Clay soils are often described as ‘heavy’ soils due to the sticky texture when digging and they are often liable to waterlogging. Consequently, the drainage and aeration are poor, taking a long time to warm up in spring, whilst drought conditions will cause the soil to form hard clods and crack into wide fissures, making it difficult to maintain.
However, a clay soil is highly fertile as it retains moisture and the nutrients required for plant growth due to a slight negative charge.
Improvements are chiefly carried out by deep digging, but timing is important as the clods formed when digging wet clay will dry out into hard lumps unless exposed to a winter frost.

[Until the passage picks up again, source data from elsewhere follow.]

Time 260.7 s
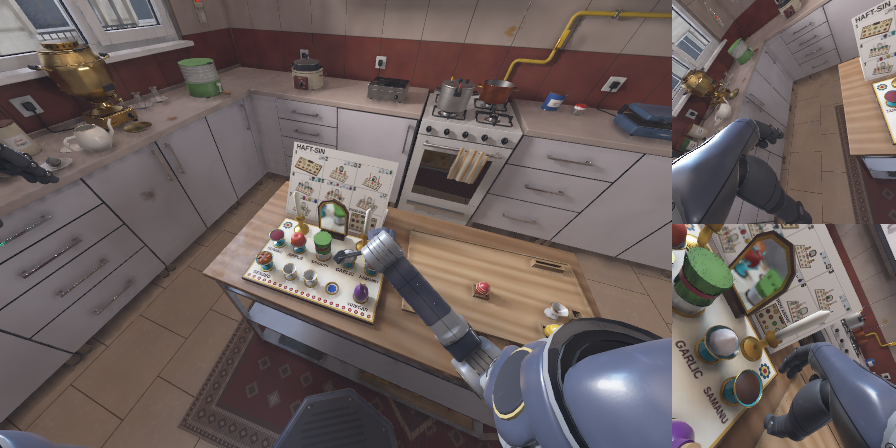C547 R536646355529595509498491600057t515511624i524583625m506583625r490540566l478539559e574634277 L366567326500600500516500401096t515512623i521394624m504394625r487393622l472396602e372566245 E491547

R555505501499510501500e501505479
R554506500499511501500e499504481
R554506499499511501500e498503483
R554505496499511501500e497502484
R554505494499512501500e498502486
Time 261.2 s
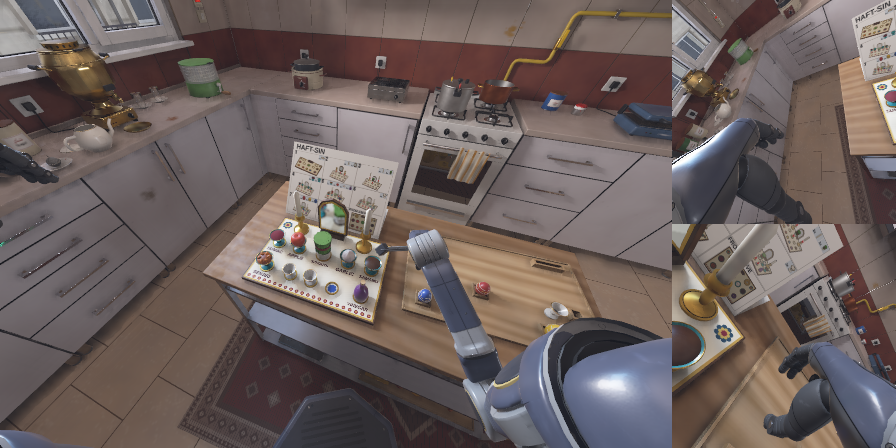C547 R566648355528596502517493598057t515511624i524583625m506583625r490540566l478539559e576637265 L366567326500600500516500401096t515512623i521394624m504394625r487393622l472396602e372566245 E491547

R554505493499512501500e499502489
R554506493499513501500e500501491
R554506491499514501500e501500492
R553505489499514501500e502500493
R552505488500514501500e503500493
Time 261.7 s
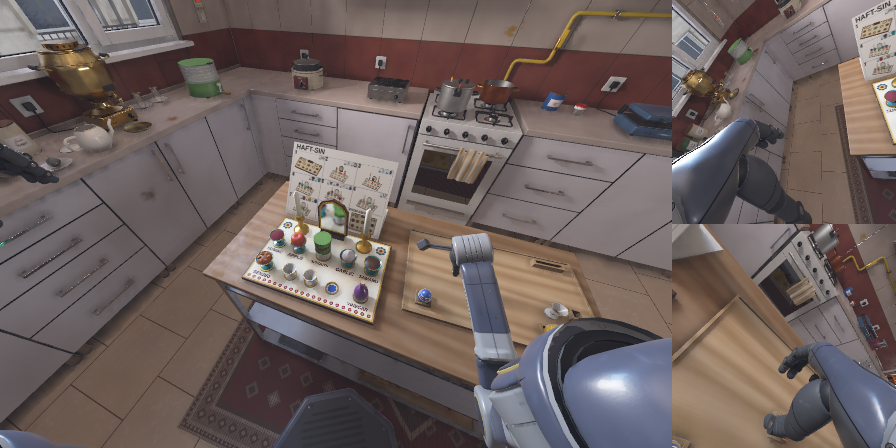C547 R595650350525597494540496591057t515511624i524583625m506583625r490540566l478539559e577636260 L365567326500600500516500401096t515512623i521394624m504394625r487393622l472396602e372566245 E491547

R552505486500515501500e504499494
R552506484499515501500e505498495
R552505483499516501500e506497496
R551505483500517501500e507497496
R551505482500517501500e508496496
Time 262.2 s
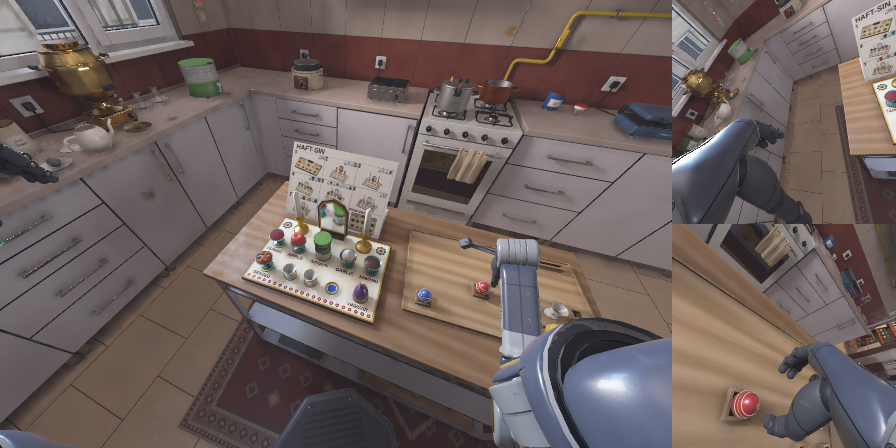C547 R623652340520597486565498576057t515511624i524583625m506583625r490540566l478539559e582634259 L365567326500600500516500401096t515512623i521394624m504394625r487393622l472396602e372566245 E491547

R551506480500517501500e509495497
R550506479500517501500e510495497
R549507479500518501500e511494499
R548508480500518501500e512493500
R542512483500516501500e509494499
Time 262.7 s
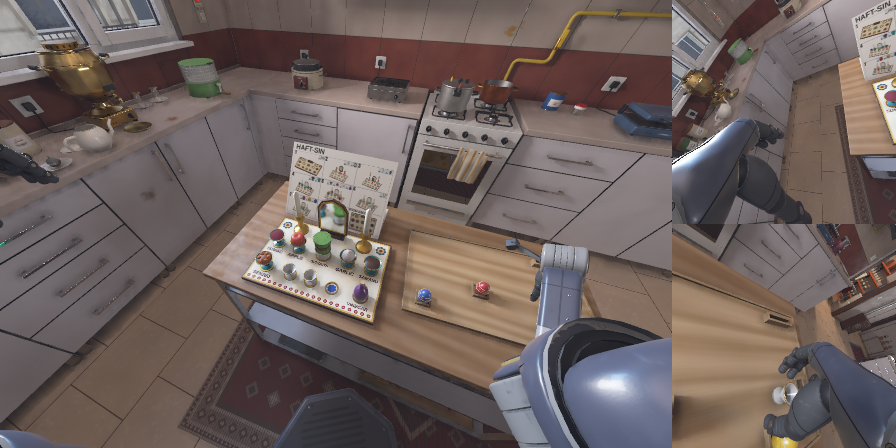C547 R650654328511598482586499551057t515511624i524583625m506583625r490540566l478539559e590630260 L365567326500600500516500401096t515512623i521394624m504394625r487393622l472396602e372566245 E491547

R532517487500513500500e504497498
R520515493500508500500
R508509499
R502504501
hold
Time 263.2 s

Late autumn or early winter are ideal for single or double digging. When double digging fork over the sub-soil and leave the top spit rough and unbroken, allowing largest area exposed to the weather action.
Lime can be added to the top 6 inches (150mm), causing a reaction called flocculation, which helps to break the soil down into a crumbly texture.
If liable to waterlogging, drainage can be improved by added Cornish grit or coarse horticultural sand to sub-soil when forking over.
High water tables can be lowered by creating open ditches allowing water to run away, but in extreme cases drainage pipes may be necessary.
The addition of well rotted manure, garden compost and lime (Clay soils are often acidic) will help lighten and make it more of a crumbly texture.
Avoid walking in the soil when wet, causing compaction and try to keep the soil surface covered with plants or mulching.
Vegetable growing can be aided by the use of small raised beds – 4ft x 4ft (1.2m x 1.2m) or 4/5ft (1.2/1.5m) wide and as long as you like – even where a high water table exists. Thus ensuring that the soil is not walked on but cropping is within arm’s reach.